The Philadelphia City Council approved a measure April 22 prohibiting most employers in the city from testing new hires for marijuana use.
The bill makes it illegal for companies "to require a prospective employee to submit to testing for the presence of marijuana" before hiring them.
But the legislation exempts many types of jobs, including law enforcement, those who need a commercial driver's license, health care workers, and "any position in which the employee could significantly impact the health or safety of other employees or members of the public." Employers with unionized workforces could still conduct testing for marijuana if employees agreed to testing in their collective bargaining contracts.
Philadelphia Mayor Jim Kenney is expected to sign the bill into law, which would take effect Jan. 1, 2022.
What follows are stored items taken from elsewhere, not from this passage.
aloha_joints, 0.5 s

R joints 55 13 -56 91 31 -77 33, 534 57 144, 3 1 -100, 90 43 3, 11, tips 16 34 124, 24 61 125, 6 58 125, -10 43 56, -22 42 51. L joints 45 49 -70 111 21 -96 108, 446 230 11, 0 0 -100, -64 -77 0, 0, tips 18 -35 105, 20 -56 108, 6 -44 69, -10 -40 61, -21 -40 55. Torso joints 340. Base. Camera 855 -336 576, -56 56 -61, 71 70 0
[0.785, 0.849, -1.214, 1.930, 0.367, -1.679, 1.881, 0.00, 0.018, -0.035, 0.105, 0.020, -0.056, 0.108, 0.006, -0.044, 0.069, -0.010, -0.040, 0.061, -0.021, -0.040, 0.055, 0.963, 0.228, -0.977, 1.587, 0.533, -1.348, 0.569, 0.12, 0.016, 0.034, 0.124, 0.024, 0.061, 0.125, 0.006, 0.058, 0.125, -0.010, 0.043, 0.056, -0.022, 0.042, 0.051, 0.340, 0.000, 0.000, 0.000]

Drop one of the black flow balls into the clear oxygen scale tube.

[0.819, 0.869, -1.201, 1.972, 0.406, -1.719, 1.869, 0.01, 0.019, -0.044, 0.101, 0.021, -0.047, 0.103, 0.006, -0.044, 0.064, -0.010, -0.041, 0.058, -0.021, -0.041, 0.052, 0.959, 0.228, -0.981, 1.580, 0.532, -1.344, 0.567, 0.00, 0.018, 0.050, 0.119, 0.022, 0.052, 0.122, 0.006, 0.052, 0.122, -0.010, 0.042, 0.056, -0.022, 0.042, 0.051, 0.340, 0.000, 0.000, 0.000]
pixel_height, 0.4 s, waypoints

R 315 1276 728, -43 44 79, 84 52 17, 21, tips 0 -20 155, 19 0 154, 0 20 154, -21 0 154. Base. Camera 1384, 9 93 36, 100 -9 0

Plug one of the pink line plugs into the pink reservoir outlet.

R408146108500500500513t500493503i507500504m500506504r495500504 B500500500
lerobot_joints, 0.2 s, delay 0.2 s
"Practically speaking, the Philadelphia ordinance might not affect many businesses as employers have gradually moved away from pre-employment testing and the exemptions to the ordinance cover a number of employers and industries where testing is required and standard," said Louis Chodoff, an attorney in the Mount Laurel, N.J., office of Ballard Spahr. "However, employers would be wise to review their drug-testing policies and protocols to ensure compliance with this ordinance."
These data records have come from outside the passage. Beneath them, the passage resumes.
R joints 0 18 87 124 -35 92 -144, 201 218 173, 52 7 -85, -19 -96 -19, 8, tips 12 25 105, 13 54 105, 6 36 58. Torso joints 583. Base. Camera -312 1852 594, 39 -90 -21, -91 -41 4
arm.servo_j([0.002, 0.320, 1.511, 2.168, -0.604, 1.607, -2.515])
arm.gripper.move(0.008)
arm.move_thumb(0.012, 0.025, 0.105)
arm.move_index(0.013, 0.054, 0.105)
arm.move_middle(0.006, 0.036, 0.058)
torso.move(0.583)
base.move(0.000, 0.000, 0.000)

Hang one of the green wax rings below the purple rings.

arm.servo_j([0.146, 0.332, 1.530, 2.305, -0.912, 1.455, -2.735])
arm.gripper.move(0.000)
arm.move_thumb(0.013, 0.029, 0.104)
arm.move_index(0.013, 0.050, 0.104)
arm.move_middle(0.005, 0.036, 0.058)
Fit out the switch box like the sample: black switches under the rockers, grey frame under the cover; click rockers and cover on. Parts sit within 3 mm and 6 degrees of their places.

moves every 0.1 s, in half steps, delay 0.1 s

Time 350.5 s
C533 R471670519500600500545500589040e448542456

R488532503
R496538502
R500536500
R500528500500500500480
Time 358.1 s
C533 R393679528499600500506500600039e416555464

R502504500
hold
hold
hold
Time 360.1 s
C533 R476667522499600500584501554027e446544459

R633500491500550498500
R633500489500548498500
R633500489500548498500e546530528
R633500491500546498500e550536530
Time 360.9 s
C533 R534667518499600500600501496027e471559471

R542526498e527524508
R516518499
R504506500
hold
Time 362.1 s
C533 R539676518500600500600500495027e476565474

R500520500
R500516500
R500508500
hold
Philadelphia will join a growing list of cities and states that provide workplace protections for cannabis users. Atlanta, New York City and Washington, D.C., have recently banned pre-employment marijuana screening for most jobs, and Maine became the first state to block most employers from conducting marijuana drug screening in 2018.
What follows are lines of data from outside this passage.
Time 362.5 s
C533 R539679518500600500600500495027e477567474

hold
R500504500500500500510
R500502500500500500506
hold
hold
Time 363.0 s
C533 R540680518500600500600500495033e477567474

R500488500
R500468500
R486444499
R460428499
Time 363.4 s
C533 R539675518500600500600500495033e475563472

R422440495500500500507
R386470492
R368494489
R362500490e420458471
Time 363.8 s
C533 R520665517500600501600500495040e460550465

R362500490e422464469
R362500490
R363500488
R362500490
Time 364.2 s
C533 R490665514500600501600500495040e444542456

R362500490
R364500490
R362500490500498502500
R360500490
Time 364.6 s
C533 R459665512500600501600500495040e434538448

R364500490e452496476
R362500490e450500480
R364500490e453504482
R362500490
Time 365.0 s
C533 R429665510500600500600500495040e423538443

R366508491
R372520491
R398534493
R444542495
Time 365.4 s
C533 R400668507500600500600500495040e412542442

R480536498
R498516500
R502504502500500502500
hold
"Legislation relating to medical and recreational marijuana by states and municipalities presents evolving challenges for employers," Chodoff said. "The ordinance was introduced on the heels of legislation in several states, including New Jersey, that legalized recreational marijuana in 2020. In 2015, Pennsylvania passed the Medical Marijuana Act legalizing medical marijuana, but the state has not yet legalized recreational marijuana—though Pennsylvania Governor Tom Wolf has repeatedly urged legislators to legalize adult-use marijuana in the state."
Pennsylvania is one of 36 states with legalized medical marijuana use, and Philadelphia has decriminalized possession of small amounts of the drug.
Pre-employment testing for marijuana detects whether someone has consumed marijuana in the recent past, but not whether they are currently under the influence. Marijuana can be detected in a drug test weeks after it is consumed.
"There's no evidence to support the claim that those who consume cannabis in the privacy of their own home away from the job pose a unique workforce safety threat or risk," said Paul Armentano, deputy director of marijuana law reform group NORML, based in Washington, D.C.
"Suspicionless marijuana testing in the workplace, such as pre-employment drug screening, is not now, nor has it ever been, an evidence-based policy. In many places, the marijuana laws have changed. It is time for workplace policies to adapt to this new reality and to cease punishing employees for activities they engage in during their off-hours that pose no workplace safety threat."
Workers in the U.S. tested positive for drug use in 2019 at the highest rate since 2003, according to annual drug-testing results compiled by Quest Diagnostics, a laboratory based in Secaucus, N.J. Marijuana positivity in the U.S. workforce increased nearly 11 percent in urine testing from 2018 to 2019 and 29 percent since 2015.